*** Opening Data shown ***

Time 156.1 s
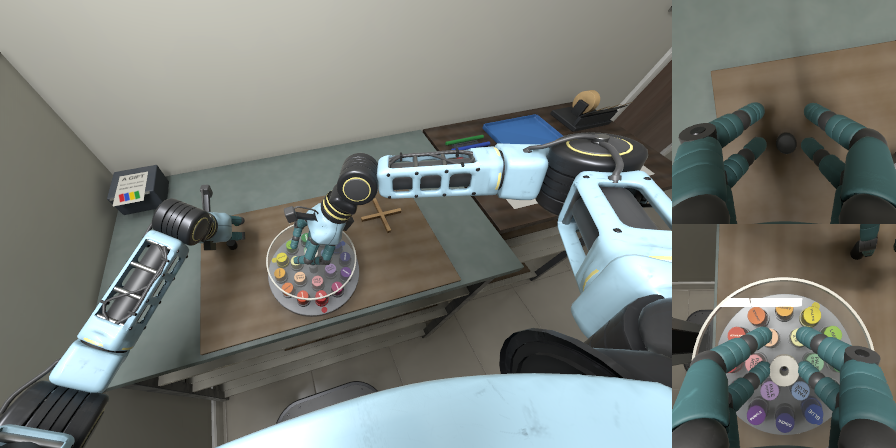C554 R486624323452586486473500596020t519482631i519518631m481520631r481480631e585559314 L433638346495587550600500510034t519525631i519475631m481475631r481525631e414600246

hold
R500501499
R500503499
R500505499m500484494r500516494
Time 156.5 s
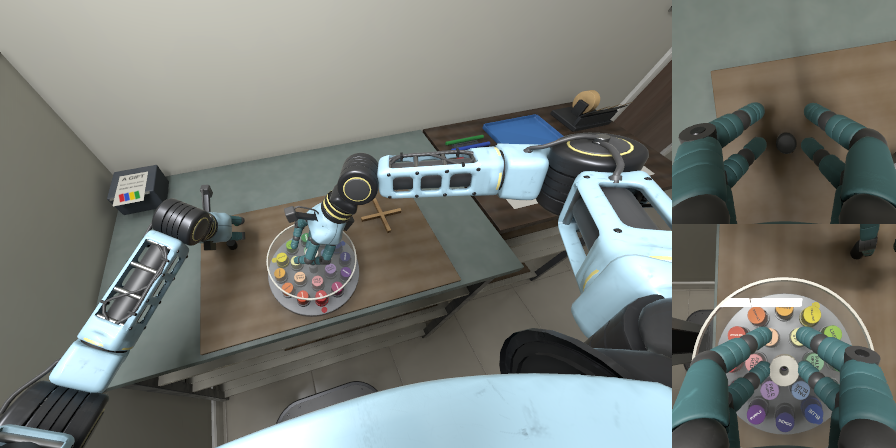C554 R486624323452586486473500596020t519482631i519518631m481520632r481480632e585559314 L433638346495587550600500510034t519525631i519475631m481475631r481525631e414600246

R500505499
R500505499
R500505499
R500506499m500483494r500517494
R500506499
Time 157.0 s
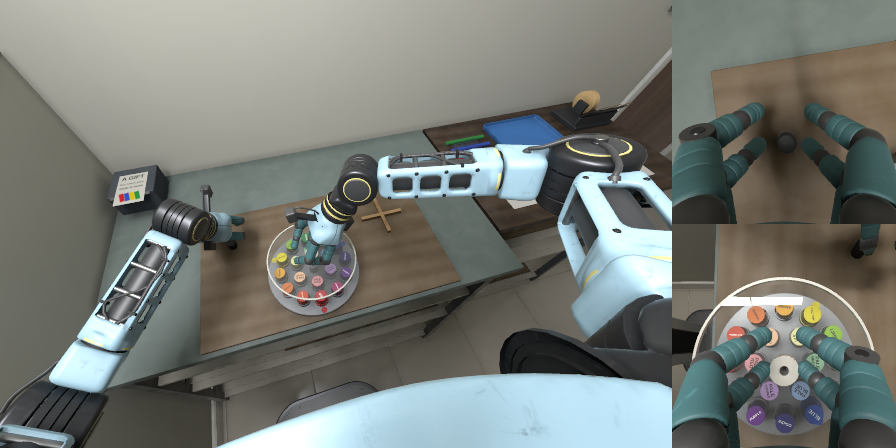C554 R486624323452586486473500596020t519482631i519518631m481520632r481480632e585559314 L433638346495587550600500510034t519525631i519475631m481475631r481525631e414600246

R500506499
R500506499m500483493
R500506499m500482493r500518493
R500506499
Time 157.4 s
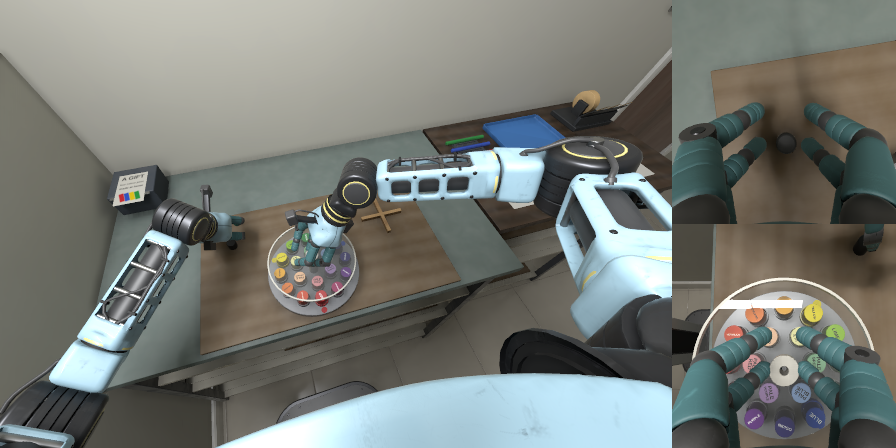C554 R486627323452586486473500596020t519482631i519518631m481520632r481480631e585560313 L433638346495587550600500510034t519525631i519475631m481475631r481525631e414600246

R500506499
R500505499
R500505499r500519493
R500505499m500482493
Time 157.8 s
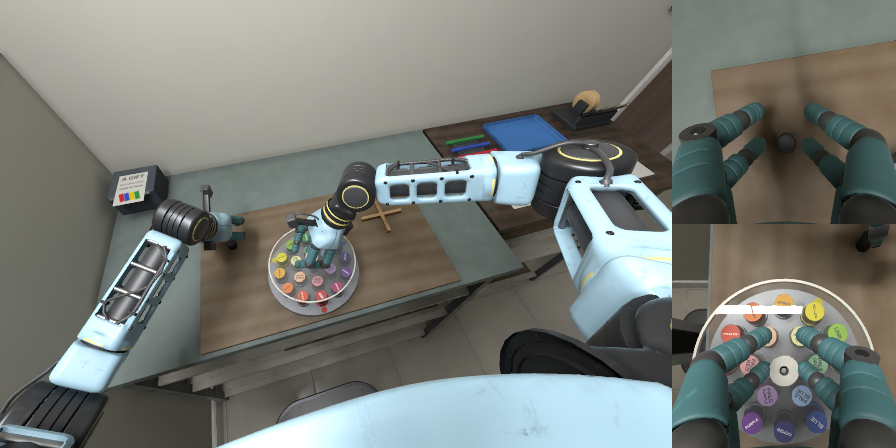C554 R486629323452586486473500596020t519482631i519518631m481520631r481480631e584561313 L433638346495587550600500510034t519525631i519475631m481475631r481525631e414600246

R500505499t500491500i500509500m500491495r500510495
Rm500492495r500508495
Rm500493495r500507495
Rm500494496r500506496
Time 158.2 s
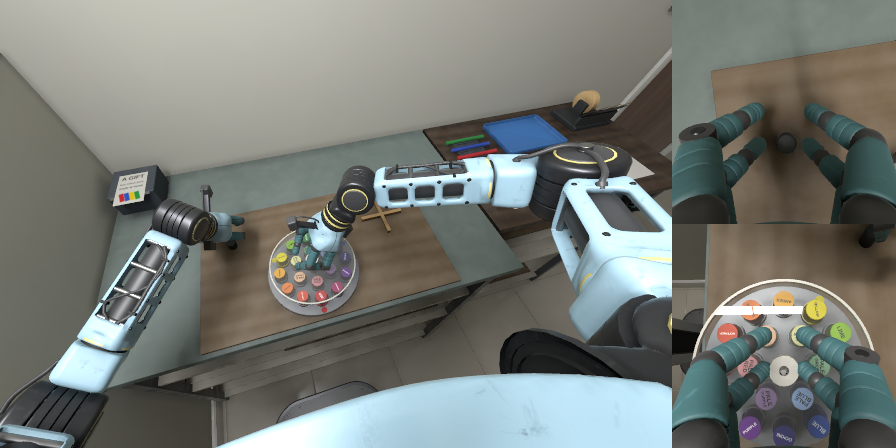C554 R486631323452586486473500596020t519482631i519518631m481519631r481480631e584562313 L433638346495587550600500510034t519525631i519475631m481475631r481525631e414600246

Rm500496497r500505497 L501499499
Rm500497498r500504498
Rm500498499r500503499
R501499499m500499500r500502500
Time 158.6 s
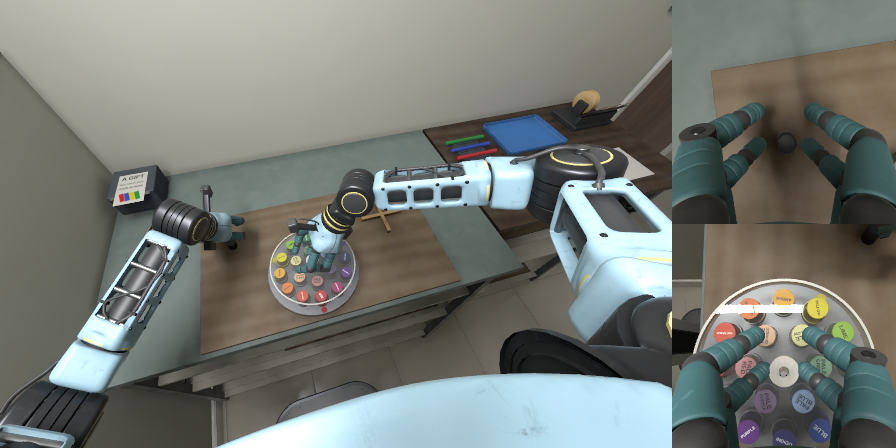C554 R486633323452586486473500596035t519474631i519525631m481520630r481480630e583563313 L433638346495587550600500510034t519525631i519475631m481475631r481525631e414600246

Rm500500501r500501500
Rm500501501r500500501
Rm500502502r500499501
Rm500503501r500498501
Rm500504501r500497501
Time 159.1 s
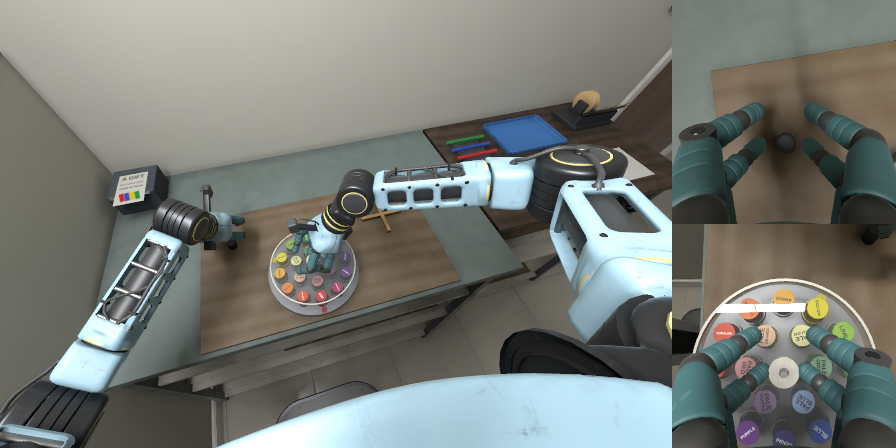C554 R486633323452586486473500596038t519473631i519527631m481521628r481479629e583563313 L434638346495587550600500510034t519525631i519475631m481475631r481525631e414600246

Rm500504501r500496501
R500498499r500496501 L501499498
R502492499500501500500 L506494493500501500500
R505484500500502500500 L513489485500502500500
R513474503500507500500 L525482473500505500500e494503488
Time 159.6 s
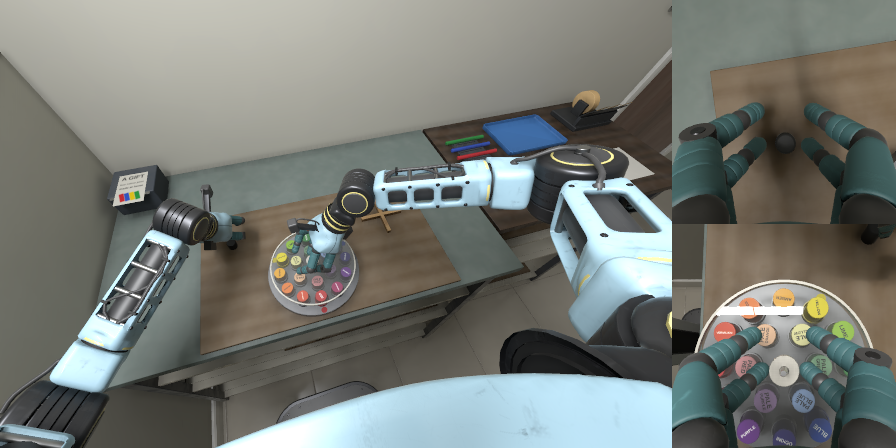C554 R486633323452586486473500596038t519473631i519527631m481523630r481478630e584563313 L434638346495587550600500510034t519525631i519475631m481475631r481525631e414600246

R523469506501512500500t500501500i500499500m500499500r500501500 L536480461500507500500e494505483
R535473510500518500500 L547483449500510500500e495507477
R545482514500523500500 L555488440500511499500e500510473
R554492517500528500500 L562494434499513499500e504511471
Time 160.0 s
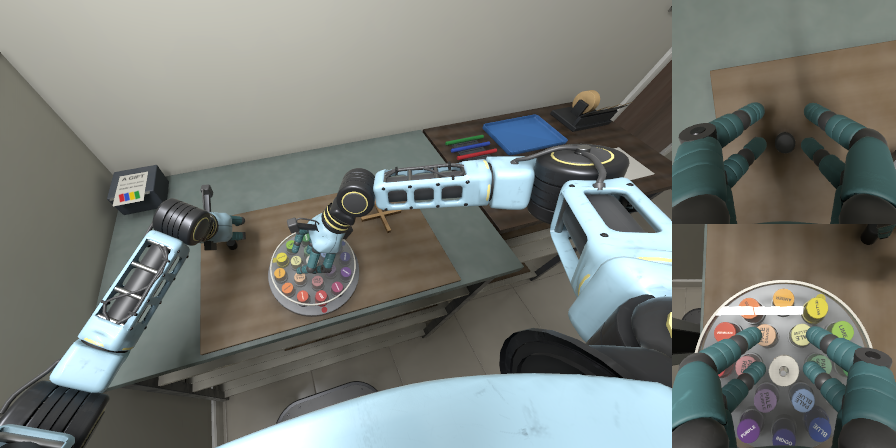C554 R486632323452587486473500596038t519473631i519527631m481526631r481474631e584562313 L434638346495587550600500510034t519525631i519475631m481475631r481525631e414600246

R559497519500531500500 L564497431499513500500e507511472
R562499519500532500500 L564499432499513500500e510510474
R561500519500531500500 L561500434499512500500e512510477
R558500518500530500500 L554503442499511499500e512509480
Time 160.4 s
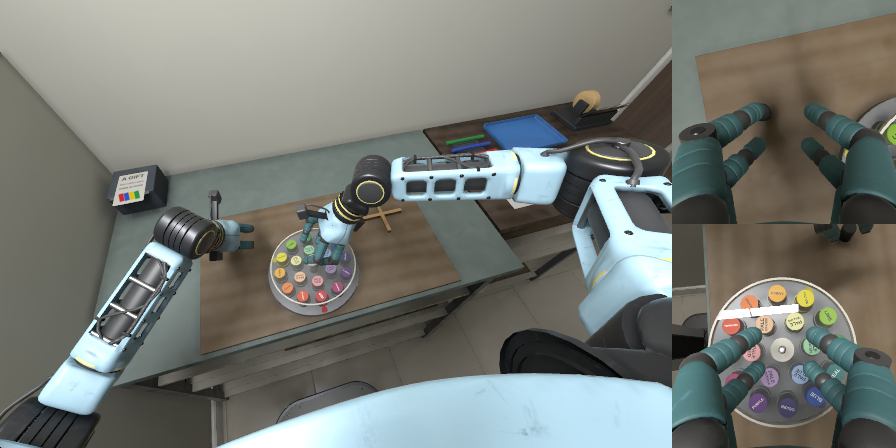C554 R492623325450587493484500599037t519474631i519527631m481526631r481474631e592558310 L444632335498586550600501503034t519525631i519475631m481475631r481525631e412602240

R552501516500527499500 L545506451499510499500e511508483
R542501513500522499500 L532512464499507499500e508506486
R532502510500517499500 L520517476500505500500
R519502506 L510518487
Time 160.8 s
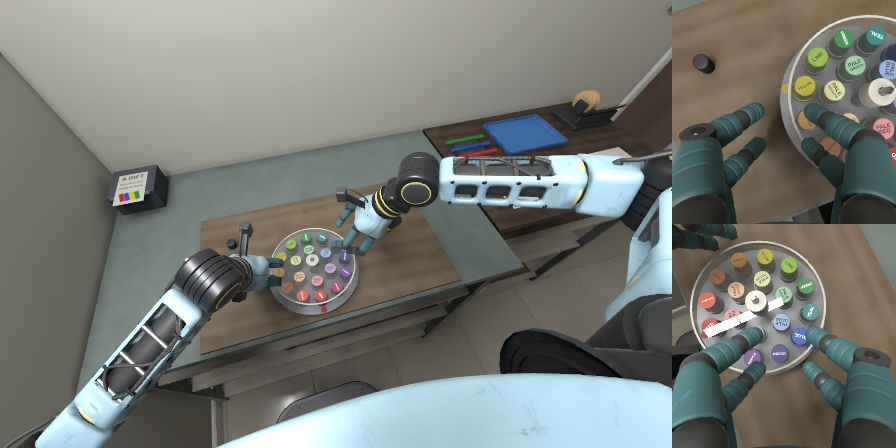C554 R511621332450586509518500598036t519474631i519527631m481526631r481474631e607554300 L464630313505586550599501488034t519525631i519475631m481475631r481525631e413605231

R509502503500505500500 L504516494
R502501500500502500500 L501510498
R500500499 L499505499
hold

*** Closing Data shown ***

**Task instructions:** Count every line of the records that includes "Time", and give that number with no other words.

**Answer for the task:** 12